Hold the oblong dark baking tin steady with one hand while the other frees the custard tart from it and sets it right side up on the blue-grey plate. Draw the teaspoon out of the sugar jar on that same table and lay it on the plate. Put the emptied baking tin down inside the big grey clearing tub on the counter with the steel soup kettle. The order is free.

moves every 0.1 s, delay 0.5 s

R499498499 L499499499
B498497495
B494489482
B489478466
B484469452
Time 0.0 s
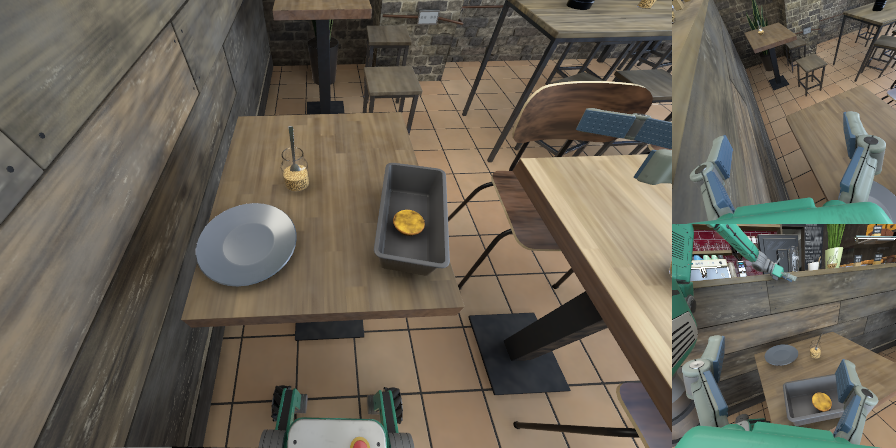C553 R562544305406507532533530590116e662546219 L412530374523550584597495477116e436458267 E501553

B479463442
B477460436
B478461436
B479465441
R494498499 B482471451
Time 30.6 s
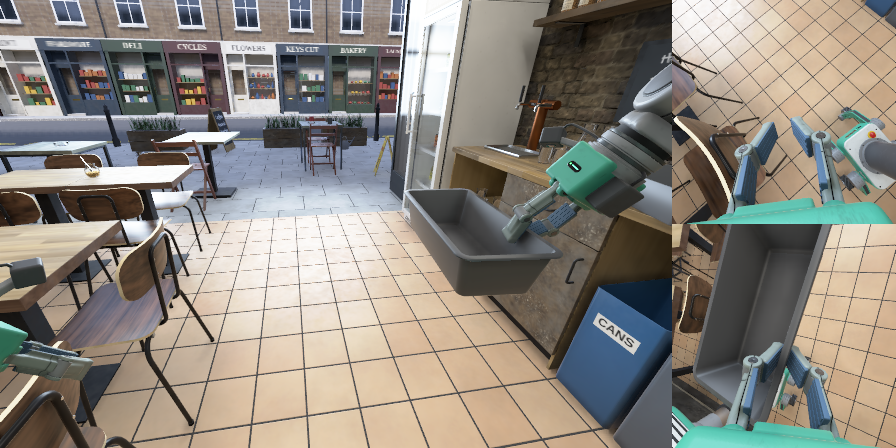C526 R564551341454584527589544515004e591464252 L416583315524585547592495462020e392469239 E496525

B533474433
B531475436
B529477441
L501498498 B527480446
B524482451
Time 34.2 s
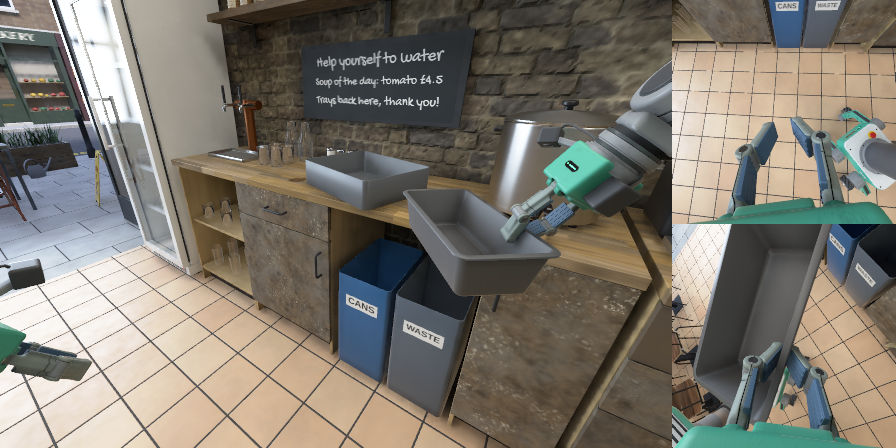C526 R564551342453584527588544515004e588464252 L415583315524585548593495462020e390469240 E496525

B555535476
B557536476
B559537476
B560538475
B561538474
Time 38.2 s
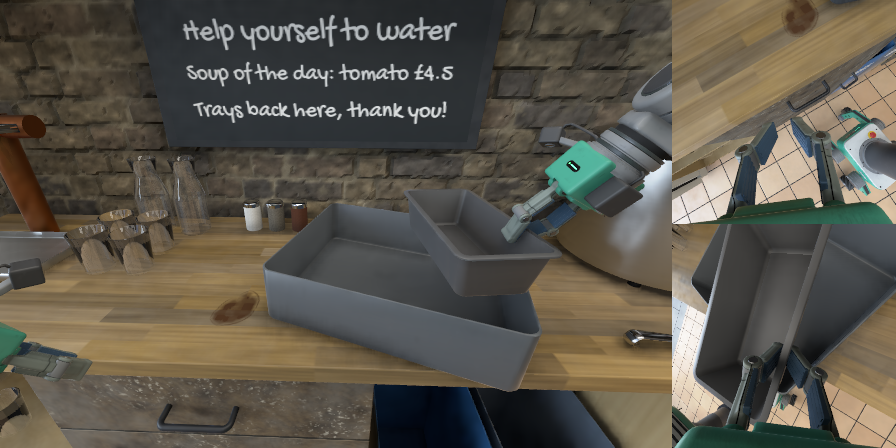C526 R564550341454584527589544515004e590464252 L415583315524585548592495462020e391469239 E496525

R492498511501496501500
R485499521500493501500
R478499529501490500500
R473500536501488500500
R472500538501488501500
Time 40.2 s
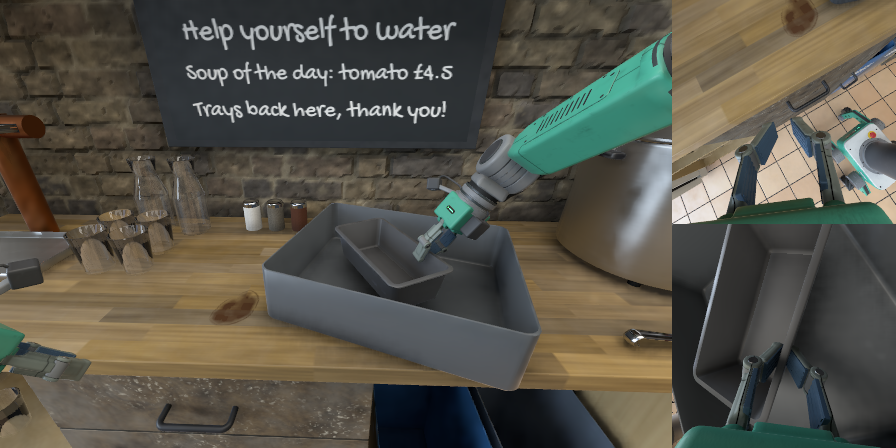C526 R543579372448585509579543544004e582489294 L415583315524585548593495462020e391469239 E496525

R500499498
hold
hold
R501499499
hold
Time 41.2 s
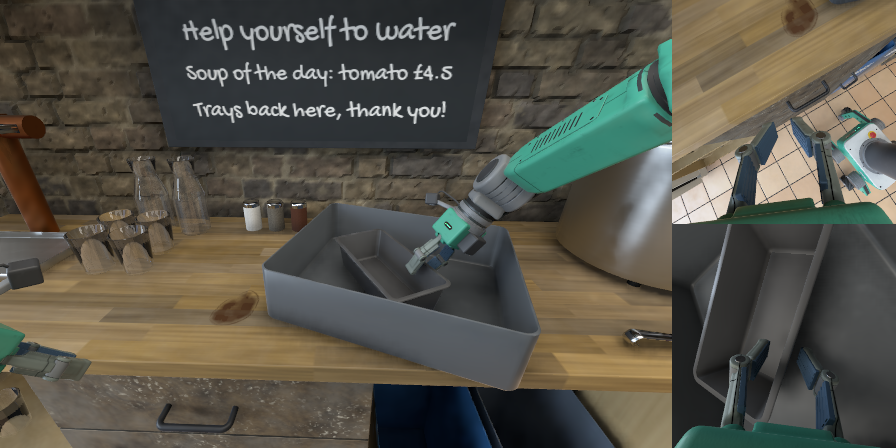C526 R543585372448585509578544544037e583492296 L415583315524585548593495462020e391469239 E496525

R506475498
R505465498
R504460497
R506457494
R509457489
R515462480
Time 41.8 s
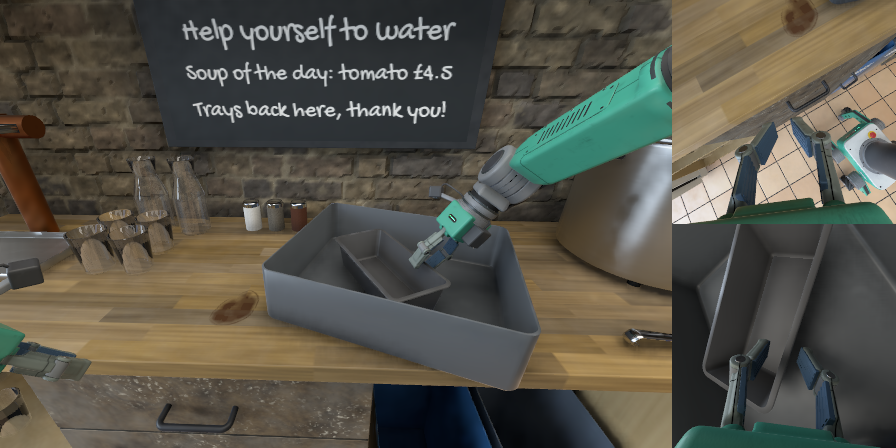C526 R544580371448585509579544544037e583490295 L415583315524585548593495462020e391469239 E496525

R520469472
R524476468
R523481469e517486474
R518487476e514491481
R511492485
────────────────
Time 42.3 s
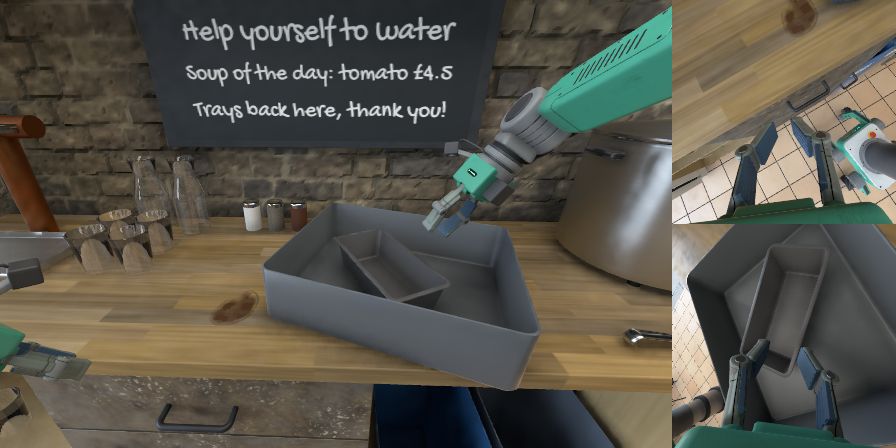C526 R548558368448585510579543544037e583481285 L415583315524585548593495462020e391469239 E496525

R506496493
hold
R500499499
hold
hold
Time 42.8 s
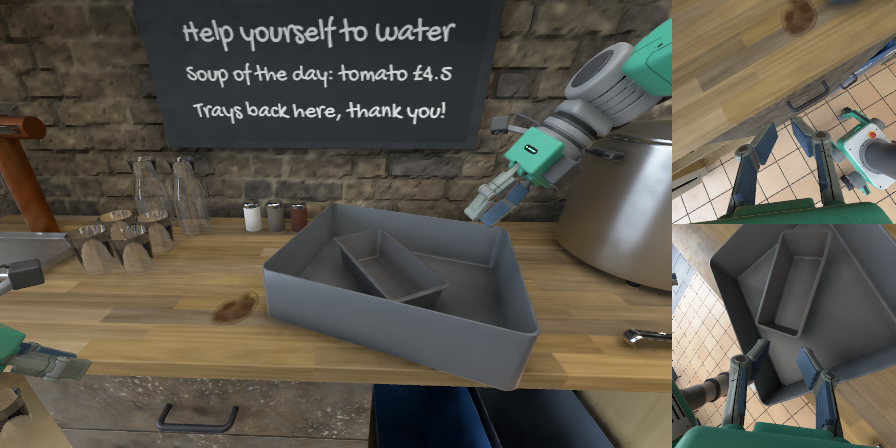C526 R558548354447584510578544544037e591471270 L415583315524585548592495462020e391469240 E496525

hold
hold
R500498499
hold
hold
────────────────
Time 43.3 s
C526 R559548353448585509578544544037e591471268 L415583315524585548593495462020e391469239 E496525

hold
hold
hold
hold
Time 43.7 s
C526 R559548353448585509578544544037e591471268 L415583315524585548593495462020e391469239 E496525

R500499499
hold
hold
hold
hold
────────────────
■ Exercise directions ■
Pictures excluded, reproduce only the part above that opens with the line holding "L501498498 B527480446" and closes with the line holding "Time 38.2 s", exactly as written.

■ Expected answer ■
L501498498 B527480446
B524482451
Time 34.2 s
C526 R564551342453584527588544515004e588464252 L415583315524585548593495462020e390469240 E496525

B555535476
B557536476
B559537476
B560538475
B561538474
Time 38.2 s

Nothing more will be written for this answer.